As I too would prefer not to read over a several thousand word thesis, I will make an attempt to make the following as concise as possible.

Here are a few final concepts I would like each and everyone to consider, if they truly desire success in basketball, sport or life in general.

Talent vs Skill:

This is a concept I have derived from Will Smith, and something which is very misunderstood. I, am a very untalented person. In fact, one of the very few talents I do have, is a work ethic. Some people may think “But aren’t you kind of talented basketballer?”- the answer is no. Talent is something that is given to your naturally, something that you are either born with (such as height or coordination), whilst skill is something which is developed over a time frame, and through repetition or practice.

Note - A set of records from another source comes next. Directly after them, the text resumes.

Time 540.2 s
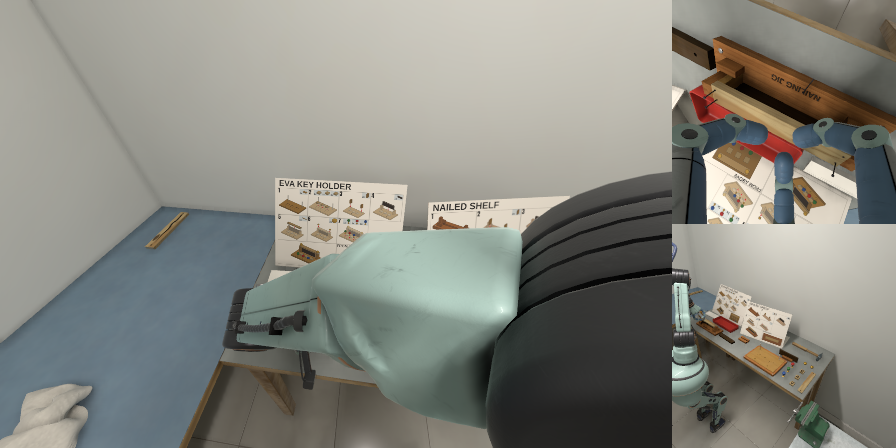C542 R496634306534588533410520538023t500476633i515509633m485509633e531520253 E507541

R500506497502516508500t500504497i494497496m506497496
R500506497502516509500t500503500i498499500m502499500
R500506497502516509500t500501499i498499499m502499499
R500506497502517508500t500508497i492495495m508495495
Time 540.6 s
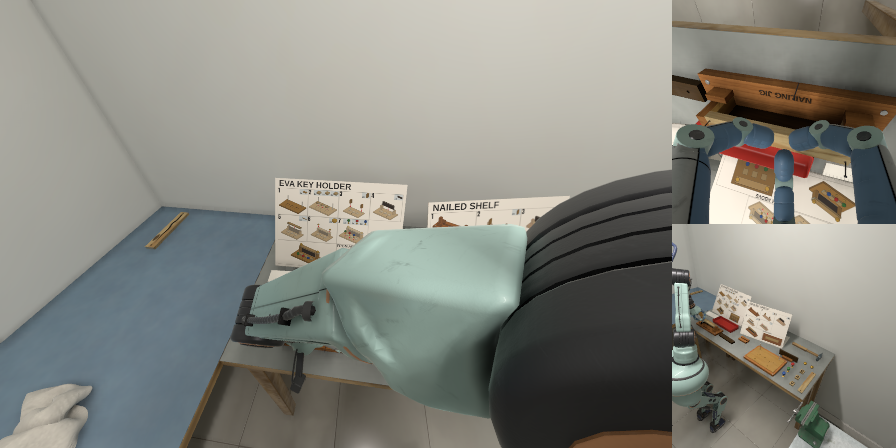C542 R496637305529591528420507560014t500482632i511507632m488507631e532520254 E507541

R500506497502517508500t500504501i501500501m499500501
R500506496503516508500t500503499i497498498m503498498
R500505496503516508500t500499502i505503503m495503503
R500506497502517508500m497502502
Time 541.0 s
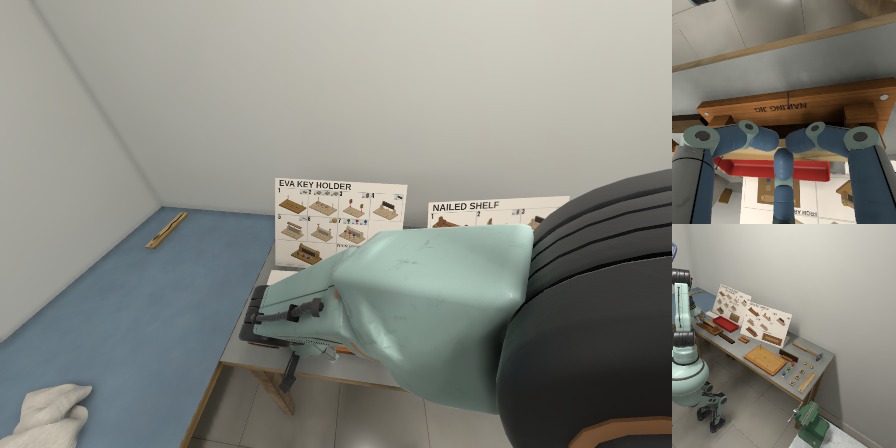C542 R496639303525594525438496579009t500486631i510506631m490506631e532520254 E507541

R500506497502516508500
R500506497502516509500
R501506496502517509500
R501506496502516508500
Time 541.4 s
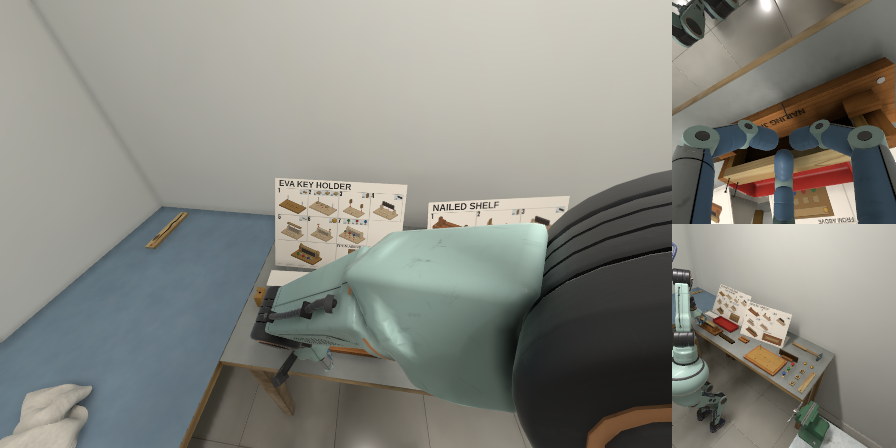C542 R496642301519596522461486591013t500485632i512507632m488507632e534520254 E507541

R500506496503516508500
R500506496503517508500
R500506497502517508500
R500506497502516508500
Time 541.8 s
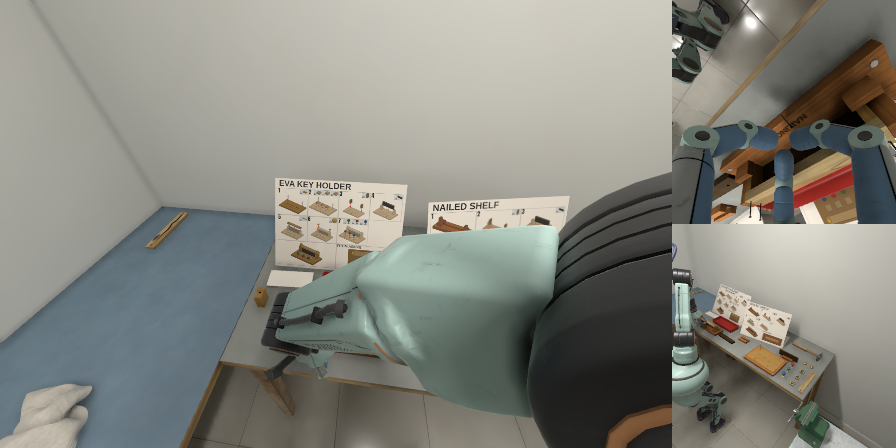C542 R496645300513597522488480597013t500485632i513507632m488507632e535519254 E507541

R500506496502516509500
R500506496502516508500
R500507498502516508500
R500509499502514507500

The importance of mental toughness:

As you may have understood from my stories, any successes I have experienced throughout my short career, are due a relentless determination, and will to persevere through adversity. You MUST understand…… every time you find yourself struck by hardship or pain, it is an opportunity to rise, learn and grow. As a side note, it is a sweet taste knowing that those who once doubted you, are now those who preach about you.

Basketball organisation:

For those who are desperately trying to find a way to develop or expand their game, I would strongly suggest spending the best part of your week PLANNING and BREAKING DOWN the areas which need to improve, and then developing a method of attacking these areas. In my opinion, 10 minutes of intense, purposeful work, is worth more than 3 hours of fadeaway threes and half court attempts.


This is something which I have never found too hard to do, as I have never been attracted to the alcohol, party, or social scene, but if you want to be the best in this game, you must be willing to make some substantial sacrifices (as cliche as it sounds). Although it seems petty and stupid, as a self-rewarding system, everytime I see my peers or opponents out in town, abusing alcohol, or taking drugs, I find a way to hit the gym or workout, so that I am 100% sure that whilst my competition is out there taking backwards steps, I’m taking leaps and bounds forwards.


The world is temporary:

This is something which has been looming on my mind ever since I was young. One day, I will die, the sun will fall from the sky, and the universe may very well be doomed. But what will remain? Your legacy, and your EFFECT on civilisation. What is the use in being average? Why be just another number in this world? Why let the people around you determine you and your future? If you want something, go get it, it is the only way- you will find a way if you want it bad enough.

The process.

How does all of this tie in? How will it help you? Well, it will help you as much as you allow it. I’m not asking you to follow in my footsteps as I haven’t achieved my capacity as of yet- aim to create your own journey, and own process.

The entire essence of this entire blog is based around the process, which saw me experience a life and career changing transformation. What I’m trying to say is…. The reason you may not be where you wanna be at this point, could be completely out of your control. In my eyes, success is dependent on opportunity. At the start of this year I had very few basketball credentials, and I had my doubts in myself. However, as detailed, I stuck to my process and those things I could control- I MADE SURE I would be ready if an opportunity arose. Sure enough, I was fortunate enough to have the honour of representing my state as a bottom-age at the u20 National Championships in February. Just weeks later, I found myself in Germany representing my country. I’m not saying “I’ve made it”, or that I should be idolised, but it is simply a thought.

Basketball is a very unpredictable sport. For some, the road to the top requires years of failure. For others, everything may fall into place instantly. Regardless of your path in this sport, and in this life, if you apply yourself, your opportunity will come…… will YOU be ready for it? I know I will be.

I plan to write again in the near future, but I hope you have enjoyed listening to some of my story, and have learned from some of the concepts I have developed over the first 17 years of this project.